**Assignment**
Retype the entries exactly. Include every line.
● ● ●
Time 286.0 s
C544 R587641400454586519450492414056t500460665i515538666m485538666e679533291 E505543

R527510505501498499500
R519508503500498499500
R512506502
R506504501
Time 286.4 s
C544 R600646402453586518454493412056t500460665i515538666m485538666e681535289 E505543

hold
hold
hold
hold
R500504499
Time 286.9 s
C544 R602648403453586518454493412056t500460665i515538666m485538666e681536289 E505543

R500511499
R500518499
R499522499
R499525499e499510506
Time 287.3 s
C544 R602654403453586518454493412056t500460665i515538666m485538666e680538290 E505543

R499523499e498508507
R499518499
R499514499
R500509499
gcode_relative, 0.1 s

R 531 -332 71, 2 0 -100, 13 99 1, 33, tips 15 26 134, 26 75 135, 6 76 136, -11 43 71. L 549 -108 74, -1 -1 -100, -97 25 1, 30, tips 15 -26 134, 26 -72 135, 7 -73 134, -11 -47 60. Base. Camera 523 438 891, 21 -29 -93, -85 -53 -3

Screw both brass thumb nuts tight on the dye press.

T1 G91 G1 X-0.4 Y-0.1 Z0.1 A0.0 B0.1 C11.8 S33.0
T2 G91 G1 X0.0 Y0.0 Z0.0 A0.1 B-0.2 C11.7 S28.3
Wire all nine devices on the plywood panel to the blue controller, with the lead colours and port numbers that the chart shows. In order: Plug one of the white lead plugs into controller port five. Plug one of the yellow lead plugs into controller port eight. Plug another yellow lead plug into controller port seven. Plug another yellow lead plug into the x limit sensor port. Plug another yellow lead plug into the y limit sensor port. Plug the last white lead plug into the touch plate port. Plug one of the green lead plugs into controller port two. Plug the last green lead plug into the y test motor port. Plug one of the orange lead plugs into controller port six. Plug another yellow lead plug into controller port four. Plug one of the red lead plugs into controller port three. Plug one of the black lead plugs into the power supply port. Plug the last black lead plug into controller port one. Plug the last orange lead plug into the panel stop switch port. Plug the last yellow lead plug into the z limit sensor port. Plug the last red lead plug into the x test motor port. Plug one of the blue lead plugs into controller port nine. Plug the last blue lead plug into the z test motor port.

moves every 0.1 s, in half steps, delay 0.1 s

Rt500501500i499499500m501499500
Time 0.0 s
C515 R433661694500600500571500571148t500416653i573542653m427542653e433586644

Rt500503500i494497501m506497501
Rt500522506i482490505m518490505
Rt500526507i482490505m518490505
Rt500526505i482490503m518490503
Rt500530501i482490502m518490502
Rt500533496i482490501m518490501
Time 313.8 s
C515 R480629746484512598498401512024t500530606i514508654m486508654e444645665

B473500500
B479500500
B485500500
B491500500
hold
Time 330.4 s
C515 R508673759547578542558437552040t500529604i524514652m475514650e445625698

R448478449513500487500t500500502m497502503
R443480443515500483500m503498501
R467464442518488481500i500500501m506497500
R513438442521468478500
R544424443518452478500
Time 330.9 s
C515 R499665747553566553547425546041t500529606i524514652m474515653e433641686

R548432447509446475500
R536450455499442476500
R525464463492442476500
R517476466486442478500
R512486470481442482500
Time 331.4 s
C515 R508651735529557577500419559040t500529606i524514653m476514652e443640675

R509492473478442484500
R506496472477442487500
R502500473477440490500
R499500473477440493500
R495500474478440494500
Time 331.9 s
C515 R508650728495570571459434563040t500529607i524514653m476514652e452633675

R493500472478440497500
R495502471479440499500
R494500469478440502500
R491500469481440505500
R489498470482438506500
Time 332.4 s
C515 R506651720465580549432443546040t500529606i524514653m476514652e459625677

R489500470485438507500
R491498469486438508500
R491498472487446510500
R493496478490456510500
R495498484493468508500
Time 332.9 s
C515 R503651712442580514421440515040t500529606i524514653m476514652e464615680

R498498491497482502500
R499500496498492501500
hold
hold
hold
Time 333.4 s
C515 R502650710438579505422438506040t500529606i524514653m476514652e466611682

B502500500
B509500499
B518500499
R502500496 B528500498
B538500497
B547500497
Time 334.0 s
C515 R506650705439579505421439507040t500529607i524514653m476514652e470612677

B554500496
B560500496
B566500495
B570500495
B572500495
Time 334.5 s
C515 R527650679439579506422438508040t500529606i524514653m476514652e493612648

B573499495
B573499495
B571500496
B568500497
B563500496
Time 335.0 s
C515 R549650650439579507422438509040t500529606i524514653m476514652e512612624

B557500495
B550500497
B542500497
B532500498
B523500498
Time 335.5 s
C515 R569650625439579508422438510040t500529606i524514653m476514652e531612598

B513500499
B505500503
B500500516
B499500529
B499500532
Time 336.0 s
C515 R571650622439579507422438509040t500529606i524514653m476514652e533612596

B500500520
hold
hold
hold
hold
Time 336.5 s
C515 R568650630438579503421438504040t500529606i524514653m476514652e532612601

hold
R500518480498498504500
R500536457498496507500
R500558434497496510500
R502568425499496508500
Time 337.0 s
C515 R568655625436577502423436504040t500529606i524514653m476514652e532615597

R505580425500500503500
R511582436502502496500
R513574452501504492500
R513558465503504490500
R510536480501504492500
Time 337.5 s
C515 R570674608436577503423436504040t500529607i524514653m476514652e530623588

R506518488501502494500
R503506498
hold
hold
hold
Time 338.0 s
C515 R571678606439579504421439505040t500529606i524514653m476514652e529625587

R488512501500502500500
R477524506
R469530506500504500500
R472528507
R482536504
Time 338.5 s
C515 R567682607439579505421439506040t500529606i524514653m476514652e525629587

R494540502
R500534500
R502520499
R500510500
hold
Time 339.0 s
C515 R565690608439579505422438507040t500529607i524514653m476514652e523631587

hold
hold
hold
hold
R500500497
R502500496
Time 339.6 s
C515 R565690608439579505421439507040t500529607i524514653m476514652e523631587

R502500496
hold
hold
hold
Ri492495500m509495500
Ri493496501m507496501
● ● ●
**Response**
Time 286.0 s
C544 R587641400454586519450492414056t500460665i515538666m485538666e679533291 E505543

R527510505501498499500
R519508503500498499500
R512506502
R506504501
Time 286.4 s
C544 R600646402453586518454493412056t500460665i515538666m485538666e681535289 E505543

hold
hold
hold
hold
R500504499
Time 286.9 s
C544 R602648403453586518454493412056t500460665i515538666m485538666e681536289 E505543

R500511499
R500518499
R499522499
R499525499e499510506
Time 287.3 s
C544 R602654403453586518454493412056t500460665i515538666m485538666e680538290 E505543

R499523499e498508507
R499518499
R499514499
R500509499
gcode_relative, 0.1 s

R 531 -332 71, 2 0 -100, 13 99 1, 33, tips 15 26 134, 26 75 135, 6 76 136, -11 43 71. L 549 -108 74, -1 -1 -100, -97 25 1, 30, tips 15 -26 134, 26 -72 135, 7 -73 134, -11 -47 60. Base. Camera 523 438 891, 21 -29 -93, -85 -53 -3

Screw both brass thumb nuts tight on the dye press.

T1 G91 G1 X-0.4 Y-0.1 Z0.1 A0.0 B0.1 C11.8 S33.0
T2 G91 G1 X0.0 Y0.0 Z0.0 A0.1 B-0.2 C11.7 S28.3
Wire all nine devices on the plywood panel to the blue controller, with the lead colours and port numbers that the chart shows. In order: Plug one of the white lead plugs into controller port five. Plug one of the yellow lead plugs into controller port eight. Plug another yellow lead plug into controller port seven. Plug another yellow lead plug into the x limit sensor port. Plug another yellow lead plug into the y limit sensor port. Plug the last white lead plug into the touch plate port. Plug one of the green lead plugs into controller port two. Plug the last green lead plug into the y test motor port. Plug one of the orange lead plugs into controller port six. Plug another yellow lead plug into controller port four. Plug one of the red lead plugs into controller port three. Plug one of the black lead plugs into the power supply port. Plug the last black lead plug into controller port one. Plug the last orange lead plug into the panel stop switch port. Plug the last yellow lead plug into the z limit sensor port. Plug the last red lead plug into the x test motor port. Plug one of the blue lead plugs into controller port nine. Plug the last blue lead plug into the z test motor port.

moves every 0.1 s, in half steps, delay 0.1 s

Rt500501500i499499500m501499500
Time 0.0 s
C515 R433661694500600500571500571148t500416653i573542653m427542653e433586644

Rt500503500i494497501m506497501
Rt500522506i482490505m518490505
Rt500526507i482490505m518490505
Rt500526505i482490503m518490503
Rt500530501i482490502m518490502
Rt500533496i482490501m518490501
Time 313.8 s
C515 R480629746484512598498401512024t500530606i514508654m486508654e444645665

B473500500
B479500500
B485500500
B491500500
hold
Time 330.4 s
C515 R508673759547578542558437552040t500529604i524514652m475514650e445625698

R448478449513500487500t500500502m497502503
R443480443515500483500m503498501
R467464442518488481500i500500501m506497500
R513438442521468478500
R544424443518452478500
Time 330.9 s
C515 R499665747553566553547425546041t500529606i524514652m474515653e433641686

R548432447509446475500
R536450455499442476500
R525464463492442476500
R517476466486442478500
R512486470481442482500
Time 331.4 s
C515 R508651735529557577500419559040t500529606i524514653m476514652e443640675

R509492473478442484500
R506496472477442487500
R502500473477440490500
R499500473477440493500
R495500474478440494500
Time 331.9 s
C515 R508650728495570571459434563040t500529607i524514653m476514652e452633675

R493500472478440497500
R495502471479440499500
R494500469478440502500
R491500469481440505500
R489498470482438506500
Time 332.4 s
C515 R506651720465580549432443546040t500529606i524514653m476514652e459625677

R489500470485438507500
R491498469486438508500
R491498472487446510500
R493496478490456510500
R495498484493468508500
Time 332.9 s
C515 R503651712442580514421440515040t500529606i524514653m476514652e464615680

R498498491497482502500
R499500496498492501500
hold
hold
hold
Time 333.4 s
C515 R502650710438579505422438506040t500529606i524514653m476514652e466611682

B502500500
B509500499
B518500499
R502500496 B528500498
B538500497
B547500497
Time 334.0 s
C515 R506650705439579505421439507040t500529607i524514653m476514652e470612677

B554500496
B560500496
B566500495
B570500495
B572500495
Time 334.5 s
C515 R527650679439579506422438508040t500529606i524514653m476514652e493612648

B573499495
B573499495
B571500496
B568500497
B563500496
Time 335.0 s
C515 R549650650439579507422438509040t500529606i524514653m476514652e512612624

B557500495
B550500497
B542500497
B532500498
B523500498
Time 335.5 s
C515 R569650625439579508422438510040t500529606i524514653m476514652e531612598

B513500499
B505500503
B500500516
B499500529
B499500532
Time 336.0 s
C515 R571650622439579507422438509040t500529606i524514653m476514652e533612596

B500500520
hold
hold
hold
hold
Time 336.5 s
C515 R568650630438579503421438504040t500529606i524514653m476514652e532612601

hold
R500518480498498504500
R500536457498496507500
R500558434497496510500
R502568425499496508500
Time 337.0 s
C515 R568655625436577502423436504040t500529606i524514653m476514652e532615597

R505580425500500503500
R511582436502502496500
R513574452501504492500
R513558465503504490500
R510536480501504492500
Time 337.5 s
C515 R570674608436577503423436504040t500529607i524514653m476514652e530623588

R506518488501502494500
R503506498
hold
hold
hold
Time 338.0 s
C515 R571678606439579504421439505040t500529606i524514653m476514652e529625587

R488512501500502500500
R477524506
R469530506500504500500
R472528507
R482536504
Time 338.5 s
C515 R567682607439579505421439506040t500529606i524514653m476514652e525629587

R494540502
R500534500
R502520499
R500510500
hold
Time 339.0 s
C515 R565690608439579505422438507040t500529607i524514653m476514652e523631587

hold
hold
hold
hold
R500500497
R502500496
Time 339.6 s
C515 R565690608439579505421439507040t500529607i524514653m476514652e523631587

R502500496
hold
hold
hold
Ri492495500m509495500
Ri493496501m507496501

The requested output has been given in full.